Key Selector Features
Low Code/No Code
The Selector platform is offered as a service. The service includes Selector data scientists and solutions engineers who create, test, and deploy applications that provide automated workflows for network management and service management that the customer wants.
Selector can train customer teams, if desired, on how to develop and customize the Selector platform.
Notifications
The Selector platform supports a wide variety of notification formats and templates, and each can be customized to customer requirements.
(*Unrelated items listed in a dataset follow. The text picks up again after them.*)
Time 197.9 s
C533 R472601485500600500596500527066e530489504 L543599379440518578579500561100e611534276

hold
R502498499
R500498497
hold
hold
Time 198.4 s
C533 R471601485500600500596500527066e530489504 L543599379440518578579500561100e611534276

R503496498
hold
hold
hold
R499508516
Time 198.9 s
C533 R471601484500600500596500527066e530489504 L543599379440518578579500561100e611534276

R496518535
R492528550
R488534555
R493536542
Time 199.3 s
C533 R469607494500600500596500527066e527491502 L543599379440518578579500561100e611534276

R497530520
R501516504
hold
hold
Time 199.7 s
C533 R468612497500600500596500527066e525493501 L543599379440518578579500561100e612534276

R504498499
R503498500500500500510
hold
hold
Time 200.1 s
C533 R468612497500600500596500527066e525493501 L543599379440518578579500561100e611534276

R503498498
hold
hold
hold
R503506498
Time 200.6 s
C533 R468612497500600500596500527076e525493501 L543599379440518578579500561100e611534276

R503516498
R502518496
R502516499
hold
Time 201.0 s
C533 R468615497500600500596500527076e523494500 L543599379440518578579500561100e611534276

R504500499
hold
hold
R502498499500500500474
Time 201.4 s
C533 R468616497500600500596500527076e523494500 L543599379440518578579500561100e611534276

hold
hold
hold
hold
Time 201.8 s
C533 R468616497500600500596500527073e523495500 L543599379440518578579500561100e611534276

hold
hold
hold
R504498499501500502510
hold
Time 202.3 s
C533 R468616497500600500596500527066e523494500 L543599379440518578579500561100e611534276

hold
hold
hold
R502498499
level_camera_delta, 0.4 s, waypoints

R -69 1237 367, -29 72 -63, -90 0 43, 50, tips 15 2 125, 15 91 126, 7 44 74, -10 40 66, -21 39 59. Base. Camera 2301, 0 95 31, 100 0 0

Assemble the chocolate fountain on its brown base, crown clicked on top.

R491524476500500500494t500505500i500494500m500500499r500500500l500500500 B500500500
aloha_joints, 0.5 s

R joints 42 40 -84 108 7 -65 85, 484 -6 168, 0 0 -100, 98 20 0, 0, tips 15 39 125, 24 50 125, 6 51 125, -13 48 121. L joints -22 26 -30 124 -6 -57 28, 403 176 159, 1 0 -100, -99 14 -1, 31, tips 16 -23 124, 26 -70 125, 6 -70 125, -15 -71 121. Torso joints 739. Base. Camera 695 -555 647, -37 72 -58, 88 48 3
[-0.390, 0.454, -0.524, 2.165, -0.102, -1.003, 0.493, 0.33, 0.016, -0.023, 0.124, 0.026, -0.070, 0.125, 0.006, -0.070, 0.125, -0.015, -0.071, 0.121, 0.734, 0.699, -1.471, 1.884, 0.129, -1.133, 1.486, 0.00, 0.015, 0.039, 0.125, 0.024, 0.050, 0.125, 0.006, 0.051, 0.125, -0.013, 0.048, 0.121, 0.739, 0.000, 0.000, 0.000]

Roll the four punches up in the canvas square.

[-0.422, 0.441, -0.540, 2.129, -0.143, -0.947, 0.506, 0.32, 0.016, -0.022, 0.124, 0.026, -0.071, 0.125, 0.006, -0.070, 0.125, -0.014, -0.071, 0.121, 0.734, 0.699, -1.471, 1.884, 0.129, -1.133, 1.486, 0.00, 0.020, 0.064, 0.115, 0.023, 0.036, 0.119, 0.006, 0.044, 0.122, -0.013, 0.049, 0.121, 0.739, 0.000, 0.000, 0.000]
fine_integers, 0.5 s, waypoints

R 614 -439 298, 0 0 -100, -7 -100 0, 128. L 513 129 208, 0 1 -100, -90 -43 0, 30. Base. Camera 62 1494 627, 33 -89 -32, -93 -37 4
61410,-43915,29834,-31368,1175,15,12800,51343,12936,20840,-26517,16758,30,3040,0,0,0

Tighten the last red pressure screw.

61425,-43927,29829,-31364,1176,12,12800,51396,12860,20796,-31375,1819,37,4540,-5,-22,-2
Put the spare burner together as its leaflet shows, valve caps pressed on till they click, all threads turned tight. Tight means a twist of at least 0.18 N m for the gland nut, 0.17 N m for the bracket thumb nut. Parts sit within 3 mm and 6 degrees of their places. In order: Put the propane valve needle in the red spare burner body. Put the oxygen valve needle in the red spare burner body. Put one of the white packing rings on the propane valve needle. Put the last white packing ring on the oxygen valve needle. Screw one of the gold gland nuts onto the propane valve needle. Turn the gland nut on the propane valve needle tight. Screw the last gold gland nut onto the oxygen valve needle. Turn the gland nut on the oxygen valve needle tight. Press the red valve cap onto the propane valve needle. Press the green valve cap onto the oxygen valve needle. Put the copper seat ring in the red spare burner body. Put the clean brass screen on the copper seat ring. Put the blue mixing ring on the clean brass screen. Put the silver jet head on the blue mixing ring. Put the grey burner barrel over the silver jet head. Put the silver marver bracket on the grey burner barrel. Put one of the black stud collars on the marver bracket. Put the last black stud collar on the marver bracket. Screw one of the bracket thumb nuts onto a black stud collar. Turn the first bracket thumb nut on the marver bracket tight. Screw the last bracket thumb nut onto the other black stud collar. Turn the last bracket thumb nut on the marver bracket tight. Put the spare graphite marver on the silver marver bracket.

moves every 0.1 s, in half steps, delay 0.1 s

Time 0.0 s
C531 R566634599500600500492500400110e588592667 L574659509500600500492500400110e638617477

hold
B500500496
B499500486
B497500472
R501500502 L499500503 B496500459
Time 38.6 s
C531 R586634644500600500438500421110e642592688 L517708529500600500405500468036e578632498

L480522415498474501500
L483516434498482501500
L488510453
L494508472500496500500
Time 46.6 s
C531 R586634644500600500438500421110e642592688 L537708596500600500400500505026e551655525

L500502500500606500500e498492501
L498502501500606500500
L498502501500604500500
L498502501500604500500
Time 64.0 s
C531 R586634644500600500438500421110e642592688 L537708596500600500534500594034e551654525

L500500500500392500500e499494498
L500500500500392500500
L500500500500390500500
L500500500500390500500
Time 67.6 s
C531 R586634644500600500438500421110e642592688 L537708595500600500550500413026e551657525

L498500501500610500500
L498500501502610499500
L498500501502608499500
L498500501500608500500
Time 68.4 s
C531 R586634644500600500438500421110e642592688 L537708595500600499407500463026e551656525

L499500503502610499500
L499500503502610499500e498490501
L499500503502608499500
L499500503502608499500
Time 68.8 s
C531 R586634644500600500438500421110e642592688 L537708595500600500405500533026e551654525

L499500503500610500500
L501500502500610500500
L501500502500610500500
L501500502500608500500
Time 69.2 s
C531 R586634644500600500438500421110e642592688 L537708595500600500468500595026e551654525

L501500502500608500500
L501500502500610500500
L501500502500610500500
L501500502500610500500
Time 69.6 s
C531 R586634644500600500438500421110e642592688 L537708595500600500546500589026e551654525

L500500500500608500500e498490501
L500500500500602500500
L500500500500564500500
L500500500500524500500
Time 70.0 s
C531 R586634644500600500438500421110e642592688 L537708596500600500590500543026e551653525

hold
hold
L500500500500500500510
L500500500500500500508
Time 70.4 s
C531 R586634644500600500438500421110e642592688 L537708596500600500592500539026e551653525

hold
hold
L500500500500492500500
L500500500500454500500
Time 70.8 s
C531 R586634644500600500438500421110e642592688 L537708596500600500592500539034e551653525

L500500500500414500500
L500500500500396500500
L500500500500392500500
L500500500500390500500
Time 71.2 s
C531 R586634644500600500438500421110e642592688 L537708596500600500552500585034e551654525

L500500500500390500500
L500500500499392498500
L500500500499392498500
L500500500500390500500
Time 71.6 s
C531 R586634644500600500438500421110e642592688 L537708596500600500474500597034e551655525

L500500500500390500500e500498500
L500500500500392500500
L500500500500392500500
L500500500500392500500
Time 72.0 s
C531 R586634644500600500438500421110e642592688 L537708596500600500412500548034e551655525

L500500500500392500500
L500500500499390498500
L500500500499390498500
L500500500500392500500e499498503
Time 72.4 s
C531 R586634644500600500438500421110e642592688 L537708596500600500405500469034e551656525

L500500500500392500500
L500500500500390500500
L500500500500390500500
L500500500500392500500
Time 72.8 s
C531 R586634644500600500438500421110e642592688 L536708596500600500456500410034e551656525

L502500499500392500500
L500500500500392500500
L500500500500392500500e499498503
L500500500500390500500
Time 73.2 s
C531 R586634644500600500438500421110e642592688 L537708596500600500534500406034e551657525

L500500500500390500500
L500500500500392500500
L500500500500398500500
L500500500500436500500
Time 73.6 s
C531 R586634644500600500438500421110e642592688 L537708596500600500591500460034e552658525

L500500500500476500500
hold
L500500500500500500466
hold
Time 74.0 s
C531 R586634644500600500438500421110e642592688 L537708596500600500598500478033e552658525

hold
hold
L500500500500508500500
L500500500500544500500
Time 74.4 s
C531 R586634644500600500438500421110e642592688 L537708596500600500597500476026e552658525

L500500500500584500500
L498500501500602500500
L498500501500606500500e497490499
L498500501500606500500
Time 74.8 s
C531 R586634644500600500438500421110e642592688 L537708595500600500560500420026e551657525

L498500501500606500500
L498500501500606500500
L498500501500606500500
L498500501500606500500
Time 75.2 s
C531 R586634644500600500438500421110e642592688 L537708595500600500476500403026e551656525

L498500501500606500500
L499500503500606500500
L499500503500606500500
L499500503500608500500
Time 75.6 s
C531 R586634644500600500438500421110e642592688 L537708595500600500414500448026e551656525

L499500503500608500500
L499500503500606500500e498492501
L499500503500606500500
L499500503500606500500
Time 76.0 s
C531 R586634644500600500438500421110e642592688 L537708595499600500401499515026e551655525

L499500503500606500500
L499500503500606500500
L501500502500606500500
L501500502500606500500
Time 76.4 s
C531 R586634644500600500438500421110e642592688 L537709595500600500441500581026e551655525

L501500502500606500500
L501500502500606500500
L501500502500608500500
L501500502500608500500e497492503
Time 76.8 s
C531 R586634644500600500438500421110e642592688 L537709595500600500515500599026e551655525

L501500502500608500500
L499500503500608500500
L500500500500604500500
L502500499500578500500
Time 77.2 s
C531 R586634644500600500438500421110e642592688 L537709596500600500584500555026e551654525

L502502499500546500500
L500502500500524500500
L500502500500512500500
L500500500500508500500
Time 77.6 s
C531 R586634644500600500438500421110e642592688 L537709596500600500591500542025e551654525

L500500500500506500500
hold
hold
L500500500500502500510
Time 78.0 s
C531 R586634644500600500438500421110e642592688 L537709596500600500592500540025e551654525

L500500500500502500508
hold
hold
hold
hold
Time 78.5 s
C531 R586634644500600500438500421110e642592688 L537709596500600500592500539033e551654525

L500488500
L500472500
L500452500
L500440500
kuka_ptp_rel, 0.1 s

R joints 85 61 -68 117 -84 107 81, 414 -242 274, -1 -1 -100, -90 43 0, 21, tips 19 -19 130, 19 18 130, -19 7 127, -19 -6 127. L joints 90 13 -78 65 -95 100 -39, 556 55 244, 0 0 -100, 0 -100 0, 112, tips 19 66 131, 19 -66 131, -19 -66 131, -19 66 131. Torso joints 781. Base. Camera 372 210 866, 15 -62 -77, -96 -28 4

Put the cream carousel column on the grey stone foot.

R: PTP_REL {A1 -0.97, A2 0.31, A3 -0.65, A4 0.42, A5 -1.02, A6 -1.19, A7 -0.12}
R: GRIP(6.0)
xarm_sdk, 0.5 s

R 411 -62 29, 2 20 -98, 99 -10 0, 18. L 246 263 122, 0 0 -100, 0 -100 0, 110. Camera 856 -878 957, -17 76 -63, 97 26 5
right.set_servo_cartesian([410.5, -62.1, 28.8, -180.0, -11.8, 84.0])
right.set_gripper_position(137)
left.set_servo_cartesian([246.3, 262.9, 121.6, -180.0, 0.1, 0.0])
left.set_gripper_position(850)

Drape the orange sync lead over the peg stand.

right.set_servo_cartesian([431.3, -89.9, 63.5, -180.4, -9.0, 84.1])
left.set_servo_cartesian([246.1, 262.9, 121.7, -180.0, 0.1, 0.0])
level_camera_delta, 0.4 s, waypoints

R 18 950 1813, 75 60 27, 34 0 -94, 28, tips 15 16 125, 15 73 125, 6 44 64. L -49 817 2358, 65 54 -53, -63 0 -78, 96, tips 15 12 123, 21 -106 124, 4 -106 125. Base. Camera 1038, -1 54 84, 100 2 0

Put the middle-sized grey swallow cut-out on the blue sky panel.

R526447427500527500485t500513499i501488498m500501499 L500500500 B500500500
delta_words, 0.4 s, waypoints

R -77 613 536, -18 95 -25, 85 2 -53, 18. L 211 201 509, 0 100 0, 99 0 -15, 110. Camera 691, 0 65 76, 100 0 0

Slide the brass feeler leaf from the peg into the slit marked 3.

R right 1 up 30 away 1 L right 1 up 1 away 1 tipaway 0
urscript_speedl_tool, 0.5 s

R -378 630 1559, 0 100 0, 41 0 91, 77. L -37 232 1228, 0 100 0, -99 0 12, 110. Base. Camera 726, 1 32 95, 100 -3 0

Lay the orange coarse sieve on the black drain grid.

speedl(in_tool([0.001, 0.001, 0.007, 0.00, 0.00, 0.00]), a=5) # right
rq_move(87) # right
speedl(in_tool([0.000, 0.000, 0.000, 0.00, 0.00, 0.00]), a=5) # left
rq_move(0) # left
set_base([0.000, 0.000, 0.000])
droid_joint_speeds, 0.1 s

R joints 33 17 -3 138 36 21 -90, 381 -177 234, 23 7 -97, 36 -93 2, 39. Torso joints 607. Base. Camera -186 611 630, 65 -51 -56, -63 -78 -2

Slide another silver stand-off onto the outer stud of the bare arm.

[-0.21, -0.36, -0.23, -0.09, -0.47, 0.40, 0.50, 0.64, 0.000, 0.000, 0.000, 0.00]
Examples include SMS, MS Teams, Cisco Webex, Slack, Email, Service Now, Jira, PagerDuty, and more.
If the customer requires a customized notification endpoint and needed template, the Selector solutions team writes a specification file for it.
Flexible UI/UX
The Selector Structured Query Language (S2QL) is designed to provide users with a powerful and flexible means of retrieving, manipulating, and presenting data.
The Selector UI provides a common framework for presenting various data using S2QL. The presentation of the data can be customized for customer formats. The log-based dashboard, sunburst, and map-based dashboard are standard and do NOT require customization. Other UI views are built to customer requirements or customer teams can be trained to build their own.
Here are some examples of the types of data that Selector’s S2QL can present to users.
Logs can be presented with details or as a graphical sunburst.
A map-based dashboard can show a heatmap of normal operation and anomalies.
Various widgets can show operational violations in several ways.
Honeycomb widgets are effective to convey a quick overview of the entire network.
The Selector analytics platform incorporates machine learning and AI in multiple places:
- Auto-baselining of thresholds for metrics
- Clustering of syslogs and named entity recognition
- Event predictions
- Correlations and topology-aware correlations
- LLMs for summarization and Chatops
Multi-Language
English is the supported language in the Selector platform. Selector is open to exploring multi-lingual support as part of a commercial engagement.
Storage for On-Premises Solutions
The total available storage and storage retention are based on individual customer requirements. For on-premises solutions, the customer hosts the VMs and Disks that the Selector platform uses. Selector uses LongHorn to replicate the data stores across the cluster.
For Selector’s on-premises solution, we guide our customers on best practices for backups, system redundancy, and disaster recovery tailored to their specific setup.
Selector has an internal monitoring solution (using Selector) for on-premise and cloud deployments to monitor the resources being used.